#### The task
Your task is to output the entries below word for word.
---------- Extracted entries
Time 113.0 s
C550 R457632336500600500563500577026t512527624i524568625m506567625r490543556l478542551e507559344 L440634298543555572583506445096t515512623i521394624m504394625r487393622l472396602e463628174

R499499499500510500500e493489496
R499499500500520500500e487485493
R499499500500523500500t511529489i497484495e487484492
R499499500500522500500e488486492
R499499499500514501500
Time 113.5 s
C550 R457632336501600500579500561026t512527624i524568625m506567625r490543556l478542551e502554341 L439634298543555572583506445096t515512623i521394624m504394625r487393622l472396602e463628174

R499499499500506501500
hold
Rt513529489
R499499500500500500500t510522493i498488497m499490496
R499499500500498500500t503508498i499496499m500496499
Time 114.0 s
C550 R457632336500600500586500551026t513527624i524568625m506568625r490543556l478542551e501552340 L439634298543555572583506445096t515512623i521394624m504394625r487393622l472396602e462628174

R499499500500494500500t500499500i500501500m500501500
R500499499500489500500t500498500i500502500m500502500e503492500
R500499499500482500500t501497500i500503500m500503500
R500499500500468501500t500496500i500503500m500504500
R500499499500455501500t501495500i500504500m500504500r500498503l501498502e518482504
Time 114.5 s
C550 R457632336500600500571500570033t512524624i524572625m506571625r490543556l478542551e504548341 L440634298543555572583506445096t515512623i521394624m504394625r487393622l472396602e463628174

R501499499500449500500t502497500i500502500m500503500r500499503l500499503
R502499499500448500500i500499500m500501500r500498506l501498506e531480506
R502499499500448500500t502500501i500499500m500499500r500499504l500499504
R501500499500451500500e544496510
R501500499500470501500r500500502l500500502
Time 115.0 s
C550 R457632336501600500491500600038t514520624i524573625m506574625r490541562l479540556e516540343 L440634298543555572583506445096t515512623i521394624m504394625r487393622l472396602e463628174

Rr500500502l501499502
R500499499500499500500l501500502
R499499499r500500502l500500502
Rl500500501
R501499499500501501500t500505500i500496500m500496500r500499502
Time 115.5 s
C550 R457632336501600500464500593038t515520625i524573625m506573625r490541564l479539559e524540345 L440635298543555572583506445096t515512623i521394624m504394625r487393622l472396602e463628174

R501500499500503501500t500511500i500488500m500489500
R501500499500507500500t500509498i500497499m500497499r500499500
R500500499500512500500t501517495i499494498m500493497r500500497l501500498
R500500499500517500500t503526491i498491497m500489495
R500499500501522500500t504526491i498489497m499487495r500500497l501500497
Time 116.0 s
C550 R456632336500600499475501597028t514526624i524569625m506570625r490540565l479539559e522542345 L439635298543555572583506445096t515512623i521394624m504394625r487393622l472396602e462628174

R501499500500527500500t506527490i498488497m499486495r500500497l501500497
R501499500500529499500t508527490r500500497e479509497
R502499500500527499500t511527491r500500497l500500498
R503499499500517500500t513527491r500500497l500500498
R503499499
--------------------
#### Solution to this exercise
Time 113.0 s
C550 R457632336500600500563500577026t512527624i524568625m506567625r490543556l478542551e507559344 L440634298543555572583506445096t515512623i521394624m504394625r487393622l472396602e463628174

R499499499500510500500e493489496
R499499500500520500500e487485493
R499499500500523500500t511529489i497484495e487484492
R499499500500522500500e488486492
R499499499500514501500
Time 113.5 s
C550 R457632336501600500579500561026t512527624i524568625m506567625r490543556l478542551e502554341 L439634298543555572583506445096t515512623i521394624m504394625r487393622l472396602e463628174

R499499499500506501500
hold
Rt513529489
R499499500500500500500t510522493i498488497m499490496
R499499500500498500500t503508498i499496499m500496499
Time 114.0 s
C550 R457632336500600500586500551026t513527624i524568625m506568625r490543556l478542551e501552340 L439634298543555572583506445096t515512623i521394624m504394625r487393622l472396602e462628174

R499499500500494500500t500499500i500501500m500501500
R500499499500489500500t500498500i500502500m500502500e503492500
R500499499500482500500t501497500i500503500m500503500
R500499500500468501500t500496500i500503500m500504500
R500499499500455501500t501495500i500504500m500504500r500498503l501498502e518482504
Time 114.5 s
C550 R457632336500600500571500570033t512524624i524572625m506571625r490543556l478542551e504548341 L440634298543555572583506445096t515512623i521394624m504394625r487393622l472396602e463628174

R501499499500449500500t502497500i500502500m500503500r500499503l500499503
R502499499500448500500i500499500m500501500r500498506l501498506e531480506
R502499499500448500500t502500501i500499500m500499500r500499504l500499504
R501500499500451500500e544496510
R501500499500470501500r500500502l500500502
Time 115.0 s
C550 R457632336501600500491500600038t514520624i524573625m506574625r490541562l479540556e516540343 L440634298543555572583506445096t515512623i521394624m504394625r487393622l472396602e463628174

Rr500500502l501499502
R500499499500499500500l501500502
R499499499r500500502l500500502
Rl500500501
R501499499500501501500t500505500i500496500m500496500r500499502
Time 115.5 s
C550 R457632336501600500464500593038t515520625i524573625m506573625r490541564l479539559e524540345 L440635298543555572583506445096t515512623i521394624m504394625r487393622l472396602e463628174

R501500499500503501500t500511500i500488500m500489500
R501500499500507500500t500509498i500497499m500497499r500499500
R500500499500512500500t501517495i499494498m500493497r500500497l501500498
R500500499500517500500t503526491i498491497m500489495
R500499500501522500500t504526491i498489497m499487495r500500497l501500497
Time 116.0 s
C550 R456632336500600499475501597028t514526624i524569625m506570625r490540565l479539559e522542345 L439635298543555572583506445096t515512623i521394624m504394625r487393622l472396602e462628174

R501499500500527500500t506527490i498488497m499486495r500500497l501500497
R501499500500529499500t508527490r500500497e479509497
R502499500500527499500t511527491r500500497l500500498
R503499499500517500500t513527491r500500497l500500498
R503499499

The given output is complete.